The dynamical behavior of the phase space of Hamiltonian systems can be described in general by two-dimensional area-preserving mappings, so that numerical simulations can easily be performed. Such a dynamical behavior can be described in terms of action-angle variables

$$\begin{aligned} J_{n+1}= & J_n + \beta \; f(J_{n+1},\theta _n) \end{aligned}$$
(1)
$$\begin{aligned} \theta _{n+1}= & \theta _n + 2 \pi g(J_{n+1},\theta _n) + \beta \; h(J_{n+1},\theta _n) \end{aligned}$$
(2)

where f, g and h are nonlinear functions of the parameters, the pair \((\theta _n, J_n)\) represents a point in the action-angle phase-space at time \(t_n\), and \(\beta\) represents a perturbation parameter. For many interesting applications the functions f and g are assumed to be independent of the action variable and the angle variable, respectively, that is, \(f= f(\theta _n)\), \(g = g(J_{n+1})\), while \(h \equiv 0\). By linearizing equation (2) around a fixed point of period 1, say \(J_0 = J_{n+1} = J_n\), for a trajectory close to the actual action \(J_n = J_0 + \Delta J_n\) the new action \(p_n = 2 \pi g^\prime \Delta J_n\) (\(g^\prime\) is the derivative of g) satisfies the so-called standard map2,3.

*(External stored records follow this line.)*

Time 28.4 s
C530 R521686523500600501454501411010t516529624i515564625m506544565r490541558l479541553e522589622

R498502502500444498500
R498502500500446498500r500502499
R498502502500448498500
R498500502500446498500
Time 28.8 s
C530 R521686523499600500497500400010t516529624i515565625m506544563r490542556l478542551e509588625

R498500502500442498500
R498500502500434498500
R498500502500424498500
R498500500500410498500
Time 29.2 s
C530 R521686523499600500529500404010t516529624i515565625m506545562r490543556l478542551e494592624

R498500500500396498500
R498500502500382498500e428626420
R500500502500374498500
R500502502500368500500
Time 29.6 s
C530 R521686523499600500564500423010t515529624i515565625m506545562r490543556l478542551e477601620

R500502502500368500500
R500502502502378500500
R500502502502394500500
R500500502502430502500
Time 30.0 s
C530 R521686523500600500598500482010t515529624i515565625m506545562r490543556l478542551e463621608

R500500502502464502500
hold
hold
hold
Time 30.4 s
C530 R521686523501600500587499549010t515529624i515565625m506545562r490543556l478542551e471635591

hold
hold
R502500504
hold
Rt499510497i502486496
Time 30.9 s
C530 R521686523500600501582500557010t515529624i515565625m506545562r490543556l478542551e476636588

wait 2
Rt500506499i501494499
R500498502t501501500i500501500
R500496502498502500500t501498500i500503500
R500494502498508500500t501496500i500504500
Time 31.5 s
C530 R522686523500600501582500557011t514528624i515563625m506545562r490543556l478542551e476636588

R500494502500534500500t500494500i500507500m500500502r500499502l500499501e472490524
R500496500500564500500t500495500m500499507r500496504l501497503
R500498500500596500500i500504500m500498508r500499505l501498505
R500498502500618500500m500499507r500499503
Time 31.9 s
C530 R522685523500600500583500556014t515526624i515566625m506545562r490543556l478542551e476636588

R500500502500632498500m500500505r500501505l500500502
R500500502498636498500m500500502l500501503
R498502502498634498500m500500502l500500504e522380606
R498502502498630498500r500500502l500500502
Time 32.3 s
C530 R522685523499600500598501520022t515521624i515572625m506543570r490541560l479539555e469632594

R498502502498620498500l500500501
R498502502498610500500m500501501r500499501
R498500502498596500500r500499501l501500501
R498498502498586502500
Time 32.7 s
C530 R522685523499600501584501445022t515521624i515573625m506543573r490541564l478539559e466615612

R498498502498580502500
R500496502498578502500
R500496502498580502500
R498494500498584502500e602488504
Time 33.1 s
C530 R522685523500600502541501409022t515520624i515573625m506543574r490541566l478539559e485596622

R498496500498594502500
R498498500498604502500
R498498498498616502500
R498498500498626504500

$$\begin{aligned} p_{n+1}= & p_n + k \; \sin \theta _n \nonumber \\ \theta _{n+1}= & \left( \theta _n + p_{n+1}\right) \mod 2\pi \end{aligned}$$
(3)

where \(k = 2\pi g^\prime \beta f_{max}\) is the chaoticity parameter, and \(f_{max}\) is the maximal value of the function f, which, as usual, has been chosen as a sinusoidal function \(f/f_{max} = \sin \theta _n\)4. When \(k = 0\), the system (3) describes an integrable Hamiltonian system, while when k is different from zero the system becomes non-integrable.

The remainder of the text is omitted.